Unlike the other two, the third largest U.S. oil company ConocoPhillips missed the Zacks Consensus Estimate by 2 cents while revenues of $11.85 billion outpaced our estimate of $11.73 billion. However, earnings and revenues were down from $1.40 and $13.99 billion, respectively. This company also followed its rival and cut its capital spending by an additional 15% after reducing it 20% last month.
Market Impact
Despite the shrinking profits and capex cuts, shares of XOM, CVX and COP are up 1.8%, 2.3%, and 5.1%, respectively, over the past three trading sessions. This has also sent energy ETFs in the green territory as well, in particular the funds having large allocations to these big oil giants. Below, we have highlighted some funds that have gained nearly 4% in the same period following the big oil earnings and would be in focus for the coming days.
iShares U.S. Energy ETF (NYSE:IYE)
This ETF tracks the Dow Jones U.S. Oil & Gas Index, giving investors exposure to the broad energy space.

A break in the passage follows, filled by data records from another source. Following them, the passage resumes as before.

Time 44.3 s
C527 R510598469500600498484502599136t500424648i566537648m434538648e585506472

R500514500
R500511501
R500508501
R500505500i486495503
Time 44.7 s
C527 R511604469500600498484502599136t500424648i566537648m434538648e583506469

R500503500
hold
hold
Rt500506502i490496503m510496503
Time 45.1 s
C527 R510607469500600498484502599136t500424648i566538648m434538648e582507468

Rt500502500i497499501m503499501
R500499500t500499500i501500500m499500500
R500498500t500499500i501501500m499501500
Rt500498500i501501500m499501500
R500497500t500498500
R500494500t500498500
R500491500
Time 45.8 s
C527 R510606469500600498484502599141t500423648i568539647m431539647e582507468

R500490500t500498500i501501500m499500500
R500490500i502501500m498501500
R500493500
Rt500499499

The fund holds 93 stocks in its basket with AUM of over $1.1 billion and average daily volume of more than 1 million shares. The product charges 43 bps in fees per year from investors.
Exxon Mobil and Chevron occupy the top two positions in the basket and take the bigger chunk of assets at 22.88% and 11.98%, respectively. ConocoPhillips on the other hand make up for the fourth position at 4.79%. From a sector perspective, oil, gas and consumable fuels make up for nearly 81.3% share while oil equipment & services takes 17.7% share.
Vanguard Energy ETF (NYSE:VDE)
This fund manages nearly $3.3 billion asset base and provides exposure to a basket of 164 energy stocks by tracking the MSCI US Investable Market Energy 25/50 Index. The product sees a solid volume of more than 475,000 shares and charges 12 bps in annual fees (read: Sector ETFs to Avoid for Q4 Earnings Season).
Exxon and Chevron are the top two firms with 22.7% and 12.1% allocation, respectively, while COP is the fourth firm making up for 4.8% share. Though the product is skewed toward the integrated oil & gas sector with 39.7% of assets, exploration and production, and equipment services provide a nice mix in the portfolio with double-digit exposure.
Energy Select Sector SPDR (ARCA:XLE)
This is the largest and most popular ETF in the energy space with AUM of $11.7 billion and average daily volume of 24.5 million shares per day. Expense ratio came in at 0.15%. The fund follows the S&P Energy Select Sector Index and holds 45 securities in its basket.
Here again, XOM and CVX occupy the top two spots with 16.48% and 13.056% share, respectively, while COP takes the sixth spot at 3.78%. In terms of industrial exposure, oil, gas & consumable fuels accounts for nearly 81.7% of the portfolio while energy equipment & services takes the remainder.
Will This Trend Continue?
These gains seem to be short-lived given that the biggest strike since 1980 at nine refineries in the U.S. will likely curtail crude processing adding to the global supply glut. This will likely push oil prices and energy stocks down.
Currently, 10% of the U.S. refining capacity has been affected and if the strike turns to a full-blown crisis, it could threaten about two-thirds of the total refining capacity, indicating more pain for the commodity and the energy stocks. Added to the woes is the fact that the three in-focus stocks have an unfavorable Zacks Rank of #5 (Strong Sell) and fall in the bad industry category with the Zacks Industry Rank in the bottom 3% or 4%. This underscores the pessimistic outlook for the overall energy space at least for the near term.